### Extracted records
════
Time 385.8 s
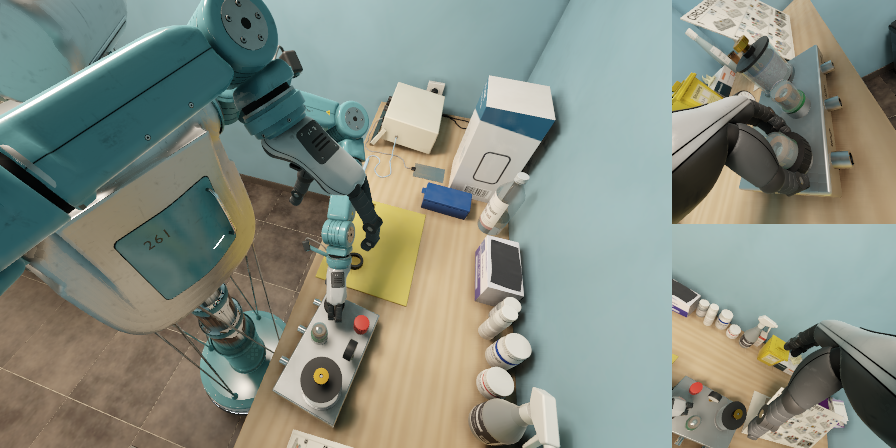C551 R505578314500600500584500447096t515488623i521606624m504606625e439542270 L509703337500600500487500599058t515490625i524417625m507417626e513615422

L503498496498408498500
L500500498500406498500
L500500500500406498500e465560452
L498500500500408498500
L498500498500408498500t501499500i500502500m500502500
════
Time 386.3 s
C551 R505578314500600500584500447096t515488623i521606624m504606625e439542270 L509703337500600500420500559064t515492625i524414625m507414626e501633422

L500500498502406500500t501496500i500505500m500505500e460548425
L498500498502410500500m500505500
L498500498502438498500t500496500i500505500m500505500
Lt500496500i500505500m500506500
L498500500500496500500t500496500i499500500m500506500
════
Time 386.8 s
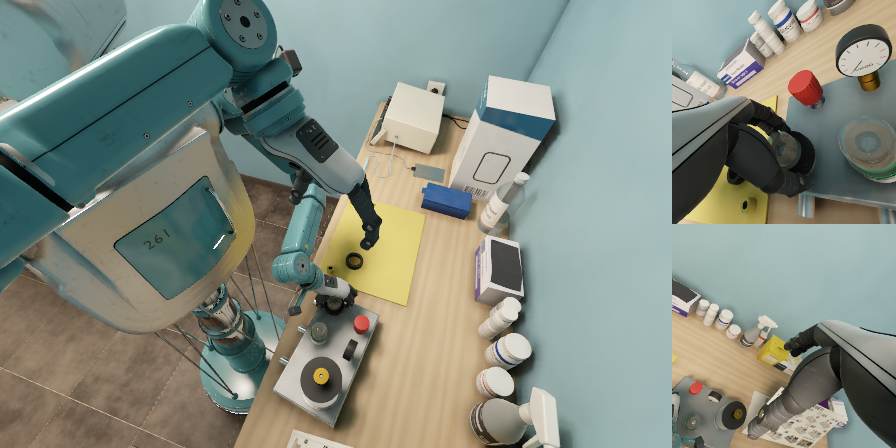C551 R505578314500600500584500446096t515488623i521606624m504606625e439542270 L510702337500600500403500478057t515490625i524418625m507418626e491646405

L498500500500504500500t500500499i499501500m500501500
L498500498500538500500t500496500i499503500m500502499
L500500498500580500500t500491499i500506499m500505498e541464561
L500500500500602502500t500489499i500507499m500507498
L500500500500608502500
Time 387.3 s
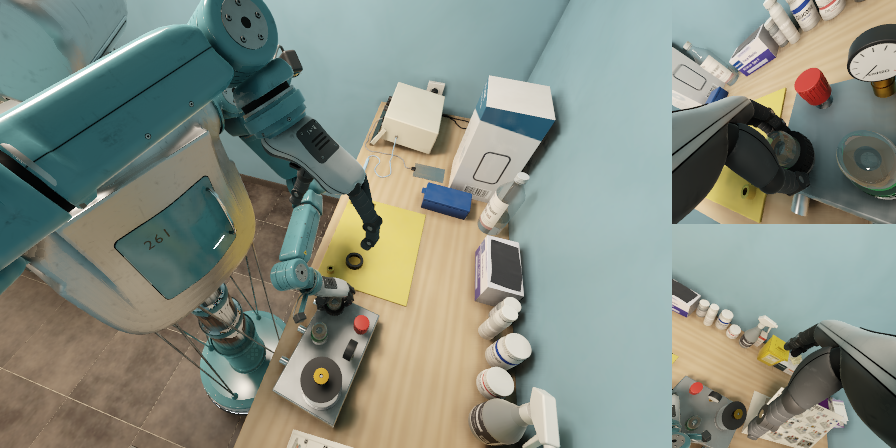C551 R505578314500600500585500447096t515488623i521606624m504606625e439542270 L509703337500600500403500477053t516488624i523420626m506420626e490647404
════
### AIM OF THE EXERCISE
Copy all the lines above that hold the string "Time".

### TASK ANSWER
Time 385.8 s
Time 386.3 s
Time 386.8 s
Time 387.3 s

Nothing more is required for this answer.